Introduction

What is The New Yorker? I know it’s a great magazine and that it’s a tremendous source of pleasure in my life. But what exactly is it? This blog’s premise is that The New Yorker is a work of art, as worthy of comment and analysis as, say, Keats’s “Ode on a Grecian Urn.” Each week I review one or more aspects of the magazine’s latest issue. I suppose it’s possible to describe and analyze an entire issue, but I prefer to keep my reviews brief, and so I usually focus on just one or two pieces, to explore in each the signature style of its author. A piece by Ben McGrath is not like a piece by Jill Lepore, and neither is like a piece by Ian Frazier. One could not mistake Finnegan for Goodyear, or Filkins for Khatchadourian, or Bilger for Paumgarten. Each has found a style, and it is that style that I respond to as I read, and want to understand and describe.

Friday, April 28, 2017

April 24, 2017, Issue


Last year’s Food & Travel Issue, containing four brilliant pieces (Lauren Collins’s “Come to the Fair,” Dana Goodyear’s Mezcal Sunrise,” Carolyn Kormann’s “The Tasting Menu Initiative,” and Dexter Filkins’s “The End of Ice”), was my pick for Best Issue of the Year (see here). It’s a tough act to follow. This year’s Food & Travel Issue suffers in comparison. It lacks the kind of pungent, textured specificity I associate with great food and travel writing. Rachel Monroe’s “#Vanlife” isn’t bad, if you relish sentences like “King checked Instagram on her phone; her most recent post, a shot of a storm building over the Pacific, had been something of an aesthetic departure—most Where’s My Office Now images include King, the van, or Penny; the most popular tend to include all three—and it was underperforming.” But I don't. I couldn’t be done with it fast enough. The same goes for Lauren Collins’s “Secrets in the Sauce,” in which the sentence “Barbecue might be America’s most political food” stopped me cold; I didn’t read another line. I skimmed Daniel Mendelsohn’s “An Odyssey,” an account of a trip he and his father took on a cruise ship, retracing Odysseus’ journey. This may strike some as interesting; it didn’t do anything for me. Politics, social media, and patriarchal Greek poetry make a strange and unappealing hash.

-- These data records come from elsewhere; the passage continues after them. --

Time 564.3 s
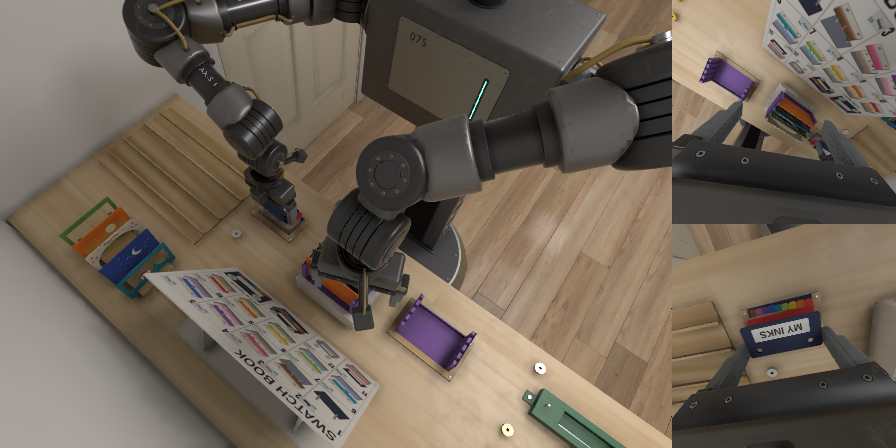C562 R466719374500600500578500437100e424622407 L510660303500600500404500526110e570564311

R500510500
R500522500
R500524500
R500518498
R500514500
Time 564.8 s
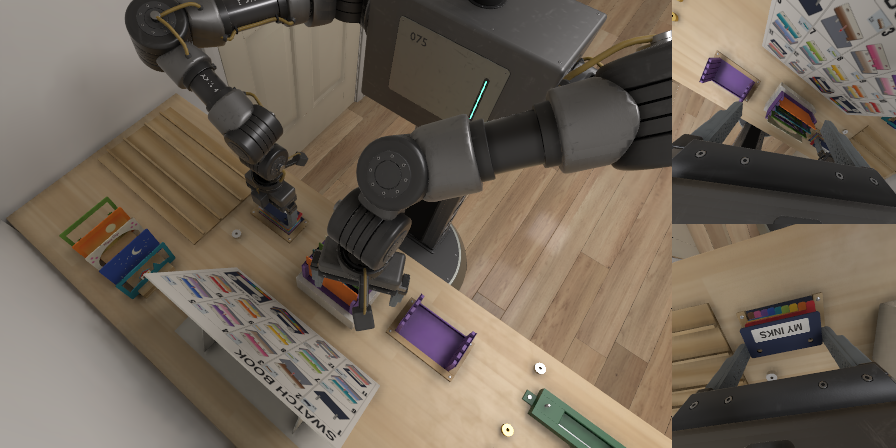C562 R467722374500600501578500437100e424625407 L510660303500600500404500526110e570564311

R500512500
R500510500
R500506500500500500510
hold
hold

Speaking of hash, care for a pot brownie? No, not really, but I read Lizzie Widdicombe’s “High Cuisine” anyway, because … well, because it’s by Lizzie Widdicombe, writer of, among other piquant pieces, the superb “The Bad-Boy Brand” (April 8, 2013). “High Cuisine” contains at least two inspired sentences:

A team from Weedmaps, a “Yelp for pot” based in Irvine, California, was visiting the facility, and a photographer had set up a light box, which he was using to take pictures of pot cookies.

I nibbled a small pie: it tasted like pumpkin, but with a weedy aftertaste, which brought back Proustian memories of high school.

For me, the best food writing in this otherwise dismal Food & Travel Issue is found in Shauna Lyon’s “Tables For Two: King” and Talia Lavin’s “Bar Tab: The Binc.” Lyon’s piece offers pure, sensuous bliss:

A spectacular, bracing salad served at the beginning of March included a pink radicchio that one guest had recently spied in the produce section of Eataly, and a mysterious soft-crunchy, hollow stalk, which turned out to be the heart of a puntarelle, whose chickory-like leaves were more easily identified. The coniglio alla cacciatora, or hunter’s rabbit, came as nubs of tender, gamey meat on a bed of polenta larded with cheese and butter, and the onglet appeared as great red slices of hanger steak, alongside al-dente chickpeas. For dessert, a Pernod semifreddo in a dainty coupe was an inspired touch.

Lavin’s “The Binc” shows a deep pleasure taken in description:

The interior is suffused with a warm, orangey glow, and, though it just celebrated its one-year anniversary, it feels curiously unfocussed in time. There is a faded portrait of a mustachioed man from an indeterminate era, and antique marionettes of soldiers hanging on a cloudy, wall-size mirror; the rest-room signs are done in careful Art Deco lettering. On a recent Saturday night, the bar top was crowded with rows of multicolored tinctures, like cardamom bitters and sweet-potato shrub, which added complexity to cocktails such as the Whitaker (vodka, ginger) and the Fall of Roebling (tequila, habanero). Twelve barflies gave the room a pleasantly full, but not overcrowded, air.

I have a suggestion for next year’s Food & Travel Issue – turn it over to the “Tables For Two” and “Bar Tab” crew, let them write it.